For a family member of a legal
resident ‘who does not individually qualify for international protection or for
a humanitarian status under national law’, Member States must issue a residence
permit which ‘shall have the same effect as a decision to issue a residence
permit’ for family members under the Qualification
Regulation, which will confer many of the rights under that Regulation anyway.

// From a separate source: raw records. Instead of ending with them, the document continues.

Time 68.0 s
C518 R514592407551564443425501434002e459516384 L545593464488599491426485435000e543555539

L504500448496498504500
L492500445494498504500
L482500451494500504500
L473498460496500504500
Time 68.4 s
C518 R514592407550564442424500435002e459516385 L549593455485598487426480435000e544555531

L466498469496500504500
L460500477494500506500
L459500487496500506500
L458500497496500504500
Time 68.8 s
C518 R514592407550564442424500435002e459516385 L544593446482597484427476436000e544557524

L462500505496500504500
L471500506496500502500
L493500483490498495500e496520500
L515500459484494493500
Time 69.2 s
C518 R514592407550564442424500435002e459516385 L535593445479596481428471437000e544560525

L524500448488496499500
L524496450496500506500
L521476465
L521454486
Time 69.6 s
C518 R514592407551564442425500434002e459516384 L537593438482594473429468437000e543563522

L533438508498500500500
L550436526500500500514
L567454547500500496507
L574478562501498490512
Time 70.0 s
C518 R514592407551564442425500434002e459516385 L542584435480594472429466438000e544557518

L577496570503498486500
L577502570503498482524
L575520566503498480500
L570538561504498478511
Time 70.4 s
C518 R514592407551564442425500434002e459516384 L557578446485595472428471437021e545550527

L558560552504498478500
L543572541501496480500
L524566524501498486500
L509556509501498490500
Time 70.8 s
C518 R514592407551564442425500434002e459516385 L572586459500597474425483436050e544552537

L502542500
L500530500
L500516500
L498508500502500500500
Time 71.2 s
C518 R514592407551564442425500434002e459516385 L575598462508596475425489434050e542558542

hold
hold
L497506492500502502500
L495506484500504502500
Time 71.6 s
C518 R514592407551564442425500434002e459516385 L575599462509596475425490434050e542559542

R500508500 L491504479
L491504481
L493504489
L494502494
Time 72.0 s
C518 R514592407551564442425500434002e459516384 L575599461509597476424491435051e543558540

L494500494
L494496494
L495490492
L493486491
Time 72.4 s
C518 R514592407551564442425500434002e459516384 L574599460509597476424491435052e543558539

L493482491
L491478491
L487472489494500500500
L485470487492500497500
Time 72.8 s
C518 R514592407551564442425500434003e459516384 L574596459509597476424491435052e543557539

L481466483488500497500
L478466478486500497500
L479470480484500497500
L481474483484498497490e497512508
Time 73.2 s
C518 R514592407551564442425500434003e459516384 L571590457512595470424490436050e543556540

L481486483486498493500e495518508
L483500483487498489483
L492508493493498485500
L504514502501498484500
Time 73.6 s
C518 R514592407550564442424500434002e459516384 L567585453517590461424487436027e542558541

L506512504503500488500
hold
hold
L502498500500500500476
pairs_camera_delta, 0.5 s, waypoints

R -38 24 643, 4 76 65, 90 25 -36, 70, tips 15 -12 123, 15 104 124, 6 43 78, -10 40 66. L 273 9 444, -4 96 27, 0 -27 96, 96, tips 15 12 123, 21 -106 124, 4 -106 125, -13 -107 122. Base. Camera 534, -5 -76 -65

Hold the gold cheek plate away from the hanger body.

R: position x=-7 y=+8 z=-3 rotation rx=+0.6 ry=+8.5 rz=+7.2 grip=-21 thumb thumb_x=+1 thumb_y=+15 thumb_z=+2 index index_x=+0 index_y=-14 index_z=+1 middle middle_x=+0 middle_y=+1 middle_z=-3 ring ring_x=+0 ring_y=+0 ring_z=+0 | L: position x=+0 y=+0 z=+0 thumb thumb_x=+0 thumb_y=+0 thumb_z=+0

In any case, Member States must
make ‘every effort to ensure entry’ within twelve months, or less for emergency
cases. They ‘shall offer’ to make travel arrangements ‘where necessary’, and shall
offer prior orientation programmes ‘when considered feasible’.
Comments
This Regulation might end up being
‘sold’ as an altruistic EU contribution to helping desperate people escape
conflict or persecution without risking further unsafe journeys or paying vile
smugglers. And that will be true – for a modest number of people. The EU will be
leaving everyone else who seeks to flee to the EU to escape persecution and
conflict to the mercy of those vile smugglers and unsafe journeys. Indeed, the
asylum package as a whole could well mean that it is harder for that larger group
of people to obtain refuge in the EU.
The altruistic motives of the
Regulation are rather undercut by its voluntary nature for Member States, and the
explicit inability of individuals to rely upon it. Like the pirate code, the
resettlement Regulation is more what you’d call guidelines, than actual rules. But
it is surely a racing certainty that at least one right wing populist party
will falsely claim that it entails an obligation to admit millions, if not billions and
trillions, of scary people.*
We should also be wary of anyone
in the EU institutions or Member States perverting the role of resettlement
within the broader context of refugee law to claim or imply, UK
government-style, that resettlement (or legal entry generally) is the only
legitimate route to seek or obtain asylum. In fact, the Refugee Convention
explicitly provides that irregular entrants can qualify as refugees, specifying
that in some circumstances States must refrain from punishing them for
irregular entry. But the Convention does not, as some other people believe,
provide that all refugees who enter illegally must be treated as legal entrants;
rather, the Convention recognises the existence of irregular entrants and a distinction
between them and legal entrants or residents in many respects, providing that
many rights of refugees are only granted to those who are legally present. Yet
the core non-refoulement right in the Convention – protection from being
sent to an unsafe country – applies regardless of whether the refugee entered
legally or not.
The final text of the Regulation
focusses on the needs of individuals and the capacity and willingness of Member
States, dropping the provisions from the original text that aimed also to link
resettlement to the source countries’ submission to EU external migration policy:
cooperation on readmitting people, controlling their border crossings, becoming
a ‘safe third country’ or ‘first country of asylum’ for the EU to send asylum
seekers back to, and development of their reception capacity. But a cynic may
well imagine that these criteria could nevertheless end up playing a role in
the application of the Regulation in practice.